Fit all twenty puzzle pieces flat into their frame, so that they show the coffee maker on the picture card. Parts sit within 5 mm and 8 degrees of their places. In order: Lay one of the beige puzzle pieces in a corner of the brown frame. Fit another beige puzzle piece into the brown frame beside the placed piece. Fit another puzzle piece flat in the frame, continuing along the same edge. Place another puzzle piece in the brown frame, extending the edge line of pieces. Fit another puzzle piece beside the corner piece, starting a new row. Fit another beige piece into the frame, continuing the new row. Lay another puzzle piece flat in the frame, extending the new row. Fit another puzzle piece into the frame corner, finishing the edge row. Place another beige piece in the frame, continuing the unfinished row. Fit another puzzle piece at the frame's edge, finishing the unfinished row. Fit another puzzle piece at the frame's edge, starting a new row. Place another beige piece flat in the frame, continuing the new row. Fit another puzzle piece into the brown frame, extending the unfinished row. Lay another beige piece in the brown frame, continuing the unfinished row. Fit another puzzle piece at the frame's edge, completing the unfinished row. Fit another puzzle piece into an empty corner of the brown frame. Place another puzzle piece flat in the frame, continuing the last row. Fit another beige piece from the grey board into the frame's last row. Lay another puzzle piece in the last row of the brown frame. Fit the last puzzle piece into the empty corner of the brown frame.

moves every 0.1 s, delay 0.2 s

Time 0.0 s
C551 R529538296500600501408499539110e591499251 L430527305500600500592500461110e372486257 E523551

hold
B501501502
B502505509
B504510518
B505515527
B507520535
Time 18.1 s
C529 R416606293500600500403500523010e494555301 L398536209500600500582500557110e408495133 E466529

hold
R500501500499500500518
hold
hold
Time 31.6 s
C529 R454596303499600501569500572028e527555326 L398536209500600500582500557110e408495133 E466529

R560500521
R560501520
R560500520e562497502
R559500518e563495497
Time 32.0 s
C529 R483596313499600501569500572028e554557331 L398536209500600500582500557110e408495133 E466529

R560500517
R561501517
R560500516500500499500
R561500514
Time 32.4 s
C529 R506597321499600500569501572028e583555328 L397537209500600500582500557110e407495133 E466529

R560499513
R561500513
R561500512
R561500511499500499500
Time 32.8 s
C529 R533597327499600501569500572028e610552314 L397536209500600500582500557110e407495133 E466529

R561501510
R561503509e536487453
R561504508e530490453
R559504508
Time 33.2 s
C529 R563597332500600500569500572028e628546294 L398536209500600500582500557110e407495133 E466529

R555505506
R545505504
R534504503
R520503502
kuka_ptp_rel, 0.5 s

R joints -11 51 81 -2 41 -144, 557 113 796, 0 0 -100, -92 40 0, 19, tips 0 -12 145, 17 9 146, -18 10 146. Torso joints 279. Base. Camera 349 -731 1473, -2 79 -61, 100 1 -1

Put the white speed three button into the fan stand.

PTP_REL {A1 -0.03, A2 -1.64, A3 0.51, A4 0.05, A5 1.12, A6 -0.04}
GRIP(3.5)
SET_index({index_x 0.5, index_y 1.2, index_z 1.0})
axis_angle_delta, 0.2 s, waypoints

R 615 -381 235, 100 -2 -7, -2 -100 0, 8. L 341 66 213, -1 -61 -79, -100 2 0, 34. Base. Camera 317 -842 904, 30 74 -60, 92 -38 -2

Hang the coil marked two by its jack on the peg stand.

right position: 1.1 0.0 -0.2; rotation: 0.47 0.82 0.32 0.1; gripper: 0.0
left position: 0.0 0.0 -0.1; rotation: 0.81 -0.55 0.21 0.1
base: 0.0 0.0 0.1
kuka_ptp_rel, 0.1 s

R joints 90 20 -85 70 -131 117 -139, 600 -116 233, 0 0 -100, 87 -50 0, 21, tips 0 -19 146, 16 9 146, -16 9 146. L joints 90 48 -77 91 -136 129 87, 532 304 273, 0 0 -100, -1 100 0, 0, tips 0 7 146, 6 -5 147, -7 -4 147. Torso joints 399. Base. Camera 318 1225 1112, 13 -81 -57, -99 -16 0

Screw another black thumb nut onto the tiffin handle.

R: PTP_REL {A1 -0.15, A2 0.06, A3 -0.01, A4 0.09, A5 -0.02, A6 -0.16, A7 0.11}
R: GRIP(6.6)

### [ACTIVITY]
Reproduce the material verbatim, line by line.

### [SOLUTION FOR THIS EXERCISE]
Fit all twenty puzzle pieces flat into their frame, so that they show the coffee maker on the picture card. Parts sit within 5 mm and 8 degrees of their places. In order: Lay one of the beige puzzle pieces in a corner of the brown frame. Fit another beige puzzle piece into the brown frame beside the placed piece. Fit another puzzle piece flat in the frame, continuing along the same edge. Place another puzzle piece in the brown frame, extending the edge line of pieces. Fit another puzzle piece beside the corner piece, starting a new row. Fit another beige piece into the frame, continuing the new row. Lay another puzzle piece flat in the frame, extending the new row. Fit another puzzle piece into the frame corner, finishing the edge row. Place another beige piece in the frame, continuing the unfinished row. Fit another puzzle piece at the frame's edge, finishing the unfinished row. Fit another puzzle piece at the frame's edge, starting a new row. Place another beige piece flat in the frame, continuing the new row. Fit another puzzle piece into the brown frame, extending the unfinished row. Lay another beige piece in the brown frame, continuing the unfinished row. Fit another puzzle piece at the frame's edge, completing the unfinished row. Fit another puzzle piece into an empty corner of the brown frame. Place another puzzle piece flat in the frame, continuing the last row. Fit another beige piece from the grey board into the frame's last row. Lay another puzzle piece in the last row of the brown frame. Fit the last puzzle piece into the empty corner of the brown frame.

moves every 0.1 s, delay 0.2 s

Time 0.0 s
C551 R529538296500600501408499539110e591499251 L430527305500600500592500461110e372486257 E523551

hold
B501501502
B502505509
B504510518
B505515527
B507520535
Time 18.1 s
C529 R416606293500600500403500523010e494555301 L398536209500600500582500557110e408495133 E466529

hold
R500501500499500500518
hold
hold
Time 31.6 s
C529 R454596303499600501569500572028e527555326 L398536209500600500582500557110e408495133 E466529

R560500521
R560501520
R560500520e562497502
R559500518e563495497
Time 32.0 s
C529 R483596313499600501569500572028e554557331 L398536209500600500582500557110e408495133 E466529

R560500517
R561501517
R560500516500500499500
R561500514
Time 32.4 s
C529 R506597321499600500569501572028e583555328 L397537209500600500582500557110e407495133 E466529

R560499513
R561500513
R561500512
R561500511499500499500
Time 32.8 s
C529 R533597327499600501569500572028e610552314 L397536209500600500582500557110e407495133 E466529

R561501510
R561503509e536487453
R561504508e530490453
R559504508
Time 33.2 s
C529 R563597332500600500569500572028e628546294 L398536209500600500582500557110e407495133 E466529

R555505506
R545505504
R534504503
R520503502
kuka_ptp_rel, 0.5 s

R joints -11 51 81 -2 41 -144, 557 113 796, 0 0 -100, -92 40 0, 19, tips 0 -12 145, 17 9 146, -18 10 146. Torso joints 279. Base. Camera 349 -731 1473, -2 79 -61, 100 1 -1

Put the white speed three button into the fan stand.

PTP_REL {A1 -0.03, A2 -1.64, A3 0.51, A4 0.05, A5 1.12, A6 -0.04}
GRIP(3.5)
SET_index({index_x 0.5, index_y 1.2, index_z 1.0})
axis_angle_delta, 0.2 s, waypoints

R 615 -381 235, 100 -2 -7, -2 -100 0, 8. L 341 66 213, -1 -61 -79, -100 2 0, 34. Base. Camera 317 -842 904, 30 74 -60, 92 -38 -2

Hang the coil marked two by its jack on the peg stand.

right position: 1.1 0.0 -0.2; rotation: 0.47 0.82 0.32 0.1; gripper: 0.0
left position: 0.0 0.0 -0.1; rotation: 0.81 -0.55 0.21 0.1
base: 0.0 0.0 0.1
kuka_ptp_rel, 0.1 s

R joints 90 20 -85 70 -131 117 -139, 600 -116 233, 0 0 -100, 87 -50 0, 21, tips 0 -19 146, 16 9 146, -16 9 146. L joints 90 48 -77 91 -136 129 87, 532 304 273, 0 0 -100, -1 100 0, 0, tips 0 7 146, 6 -5 147, -7 -4 147. Torso joints 399. Base. Camera 318 1225 1112, 13 -81 -57, -99 -16 0

Screw another black thumb nut onto the tiffin handle.

R: PTP_REL {A1 -0.15, A2 0.06, A3 -0.01, A4 0.09, A5 -0.02, A6 -0.16, A7 0.11}
R: GRIP(6.6)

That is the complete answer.